他点头的那刻,她竟然松了一口气。
这竟然比她刚才那些揣测,听起来更容易让她接受。
至少,小白还是小白,他回来复仇,报他上辈子被她厌弃苛待的仇,也好过他消失了,被小黑取代了。
“什么时候的事?”她着急追问。
谢郁白牵她去餐厅坐,这次她没有抗拒。
“在国外治疗,主人格试图自杀那次,我向你隐瞒了部分事实。”
褚嫣心脏一紧。
“其实,他自杀成功了,本质意义上,我和他都死了,跟着这具身体抢救回来的,是上辈子的我。”

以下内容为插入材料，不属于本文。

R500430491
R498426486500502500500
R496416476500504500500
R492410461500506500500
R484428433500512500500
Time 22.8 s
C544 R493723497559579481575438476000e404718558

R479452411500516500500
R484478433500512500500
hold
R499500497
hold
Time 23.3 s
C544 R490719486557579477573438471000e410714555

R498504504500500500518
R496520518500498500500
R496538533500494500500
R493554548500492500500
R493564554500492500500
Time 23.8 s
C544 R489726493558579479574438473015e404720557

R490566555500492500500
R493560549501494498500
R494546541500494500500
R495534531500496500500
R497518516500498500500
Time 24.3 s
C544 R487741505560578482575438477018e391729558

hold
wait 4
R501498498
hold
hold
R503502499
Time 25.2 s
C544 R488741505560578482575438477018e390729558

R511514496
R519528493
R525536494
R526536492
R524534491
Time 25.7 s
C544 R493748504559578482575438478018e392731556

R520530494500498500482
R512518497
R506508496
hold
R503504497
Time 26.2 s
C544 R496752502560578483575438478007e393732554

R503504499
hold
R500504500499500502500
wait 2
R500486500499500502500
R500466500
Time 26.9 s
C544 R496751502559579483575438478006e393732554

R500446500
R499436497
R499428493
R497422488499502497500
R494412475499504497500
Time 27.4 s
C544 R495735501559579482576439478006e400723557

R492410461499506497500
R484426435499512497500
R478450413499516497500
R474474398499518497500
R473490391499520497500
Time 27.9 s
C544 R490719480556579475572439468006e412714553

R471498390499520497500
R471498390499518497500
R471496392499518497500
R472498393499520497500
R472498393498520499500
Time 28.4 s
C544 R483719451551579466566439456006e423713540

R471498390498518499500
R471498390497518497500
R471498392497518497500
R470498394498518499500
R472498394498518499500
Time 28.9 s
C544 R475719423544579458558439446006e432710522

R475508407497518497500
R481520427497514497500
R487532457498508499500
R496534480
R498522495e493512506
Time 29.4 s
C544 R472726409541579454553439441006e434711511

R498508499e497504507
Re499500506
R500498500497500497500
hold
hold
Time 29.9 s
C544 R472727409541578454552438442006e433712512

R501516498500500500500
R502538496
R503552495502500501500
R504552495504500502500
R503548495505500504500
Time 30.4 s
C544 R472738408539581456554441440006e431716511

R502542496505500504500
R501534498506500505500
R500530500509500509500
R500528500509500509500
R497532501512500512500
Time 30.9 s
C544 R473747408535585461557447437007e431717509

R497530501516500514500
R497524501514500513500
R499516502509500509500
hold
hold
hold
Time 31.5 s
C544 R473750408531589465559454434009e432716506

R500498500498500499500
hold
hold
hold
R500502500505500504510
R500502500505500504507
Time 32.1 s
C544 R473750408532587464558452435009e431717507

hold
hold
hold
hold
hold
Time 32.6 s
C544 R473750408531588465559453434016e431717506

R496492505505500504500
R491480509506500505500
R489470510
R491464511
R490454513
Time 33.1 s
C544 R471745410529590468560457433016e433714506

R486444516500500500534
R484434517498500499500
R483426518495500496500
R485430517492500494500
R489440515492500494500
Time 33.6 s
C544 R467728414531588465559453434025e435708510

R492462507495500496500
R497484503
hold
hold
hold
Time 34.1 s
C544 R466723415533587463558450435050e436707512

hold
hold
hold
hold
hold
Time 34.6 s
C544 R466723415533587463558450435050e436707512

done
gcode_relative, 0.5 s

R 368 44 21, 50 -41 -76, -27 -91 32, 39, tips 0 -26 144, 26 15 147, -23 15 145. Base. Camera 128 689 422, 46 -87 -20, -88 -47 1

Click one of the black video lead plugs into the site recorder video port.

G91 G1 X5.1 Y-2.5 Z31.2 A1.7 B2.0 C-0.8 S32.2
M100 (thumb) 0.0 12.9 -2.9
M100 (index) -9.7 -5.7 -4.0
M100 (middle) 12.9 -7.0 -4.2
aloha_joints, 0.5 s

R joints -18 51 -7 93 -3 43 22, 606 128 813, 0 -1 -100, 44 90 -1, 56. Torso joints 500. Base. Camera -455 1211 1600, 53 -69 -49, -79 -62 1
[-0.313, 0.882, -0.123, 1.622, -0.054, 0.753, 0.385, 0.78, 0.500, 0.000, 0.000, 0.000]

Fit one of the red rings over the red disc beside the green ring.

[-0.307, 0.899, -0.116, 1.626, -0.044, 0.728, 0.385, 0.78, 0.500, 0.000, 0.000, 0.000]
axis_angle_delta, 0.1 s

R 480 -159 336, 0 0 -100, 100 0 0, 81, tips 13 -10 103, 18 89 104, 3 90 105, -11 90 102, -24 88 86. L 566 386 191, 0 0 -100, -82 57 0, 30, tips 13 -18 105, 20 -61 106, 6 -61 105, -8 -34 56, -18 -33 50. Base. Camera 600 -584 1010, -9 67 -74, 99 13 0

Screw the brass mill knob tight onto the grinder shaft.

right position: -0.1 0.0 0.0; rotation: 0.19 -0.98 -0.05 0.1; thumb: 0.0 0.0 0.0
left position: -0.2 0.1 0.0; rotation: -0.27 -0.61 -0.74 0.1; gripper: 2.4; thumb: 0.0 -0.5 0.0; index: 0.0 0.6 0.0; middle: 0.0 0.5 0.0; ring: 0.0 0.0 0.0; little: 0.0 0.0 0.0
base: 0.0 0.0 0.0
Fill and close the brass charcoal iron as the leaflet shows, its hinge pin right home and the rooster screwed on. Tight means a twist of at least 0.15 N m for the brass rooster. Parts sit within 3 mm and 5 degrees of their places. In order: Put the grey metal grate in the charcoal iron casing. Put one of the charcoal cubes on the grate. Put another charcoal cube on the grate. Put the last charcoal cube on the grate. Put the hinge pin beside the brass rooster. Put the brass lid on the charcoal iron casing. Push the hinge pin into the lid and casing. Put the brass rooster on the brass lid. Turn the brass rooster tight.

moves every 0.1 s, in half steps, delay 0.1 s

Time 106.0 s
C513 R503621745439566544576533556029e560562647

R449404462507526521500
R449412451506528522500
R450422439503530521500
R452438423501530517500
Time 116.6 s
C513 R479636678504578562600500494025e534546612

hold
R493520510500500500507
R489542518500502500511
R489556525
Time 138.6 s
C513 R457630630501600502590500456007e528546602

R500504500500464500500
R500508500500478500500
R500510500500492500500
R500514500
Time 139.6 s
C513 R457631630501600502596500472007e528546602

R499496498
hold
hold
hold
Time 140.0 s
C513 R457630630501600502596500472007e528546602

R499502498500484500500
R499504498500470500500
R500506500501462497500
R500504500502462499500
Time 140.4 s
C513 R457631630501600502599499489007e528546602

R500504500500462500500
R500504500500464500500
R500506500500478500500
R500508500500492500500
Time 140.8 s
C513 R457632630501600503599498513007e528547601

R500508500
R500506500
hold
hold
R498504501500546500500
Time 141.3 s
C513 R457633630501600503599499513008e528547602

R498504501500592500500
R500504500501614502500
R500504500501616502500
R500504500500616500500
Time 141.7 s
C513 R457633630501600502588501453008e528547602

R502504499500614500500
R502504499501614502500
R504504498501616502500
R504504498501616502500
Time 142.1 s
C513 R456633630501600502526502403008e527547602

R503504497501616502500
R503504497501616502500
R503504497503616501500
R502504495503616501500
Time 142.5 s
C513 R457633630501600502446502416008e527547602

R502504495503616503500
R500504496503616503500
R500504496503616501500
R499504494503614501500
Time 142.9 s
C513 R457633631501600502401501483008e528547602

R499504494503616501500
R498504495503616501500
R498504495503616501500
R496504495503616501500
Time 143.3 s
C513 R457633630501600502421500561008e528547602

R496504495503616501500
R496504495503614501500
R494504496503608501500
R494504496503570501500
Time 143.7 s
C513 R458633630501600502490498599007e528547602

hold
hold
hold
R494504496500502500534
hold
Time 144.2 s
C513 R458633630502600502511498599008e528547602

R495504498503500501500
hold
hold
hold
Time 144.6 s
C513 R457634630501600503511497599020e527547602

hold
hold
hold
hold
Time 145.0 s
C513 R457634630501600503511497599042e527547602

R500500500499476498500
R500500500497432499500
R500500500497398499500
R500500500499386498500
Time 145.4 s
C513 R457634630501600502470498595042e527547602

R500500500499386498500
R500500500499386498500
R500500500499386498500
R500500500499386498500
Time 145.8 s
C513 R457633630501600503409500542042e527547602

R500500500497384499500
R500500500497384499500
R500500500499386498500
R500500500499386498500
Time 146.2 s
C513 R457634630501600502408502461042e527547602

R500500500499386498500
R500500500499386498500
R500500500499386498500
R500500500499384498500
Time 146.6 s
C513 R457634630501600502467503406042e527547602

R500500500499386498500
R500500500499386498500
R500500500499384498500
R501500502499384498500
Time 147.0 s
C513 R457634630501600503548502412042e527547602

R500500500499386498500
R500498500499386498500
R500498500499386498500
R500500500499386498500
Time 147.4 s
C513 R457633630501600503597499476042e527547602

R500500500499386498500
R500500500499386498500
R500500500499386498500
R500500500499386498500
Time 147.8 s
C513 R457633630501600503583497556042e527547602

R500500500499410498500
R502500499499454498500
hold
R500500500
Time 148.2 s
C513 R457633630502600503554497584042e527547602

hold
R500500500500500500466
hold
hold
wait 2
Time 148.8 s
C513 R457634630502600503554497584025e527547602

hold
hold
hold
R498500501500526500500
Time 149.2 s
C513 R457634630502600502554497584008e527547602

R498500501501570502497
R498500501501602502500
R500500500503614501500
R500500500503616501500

谢郁白将粥端到她面前,按着她的肩膀坐下,自己则坐在她对面,望着她,“嫣嫣,我醒来后,花了很长时间,才了解清楚这辈子,重生前的谢郁白经历了什么。你知道我最开心的是什么吗?”
褚嫣沉默,呆呆看他。
“我最开心的,是你这辈子坚定地选择了我,我们的第二世,依旧可以做夫妻。”
褚嫣鼻腔酸胀,眼泪倏然滚落下来。
她没想过,有一天,她真正意义上的上辈子的丈夫,能坐在她面前,再次和她对话。
“郁白,我做了太多错事……我辜负了你,我害你和舟舟……”
谢郁白倾身,拿纸巾给她擦泪,动作温柔,缱绻,神情又比任何时候都冷静,沉郁,仿佛穿过这辈子的躯壳,凝视上辈子的褚嫣。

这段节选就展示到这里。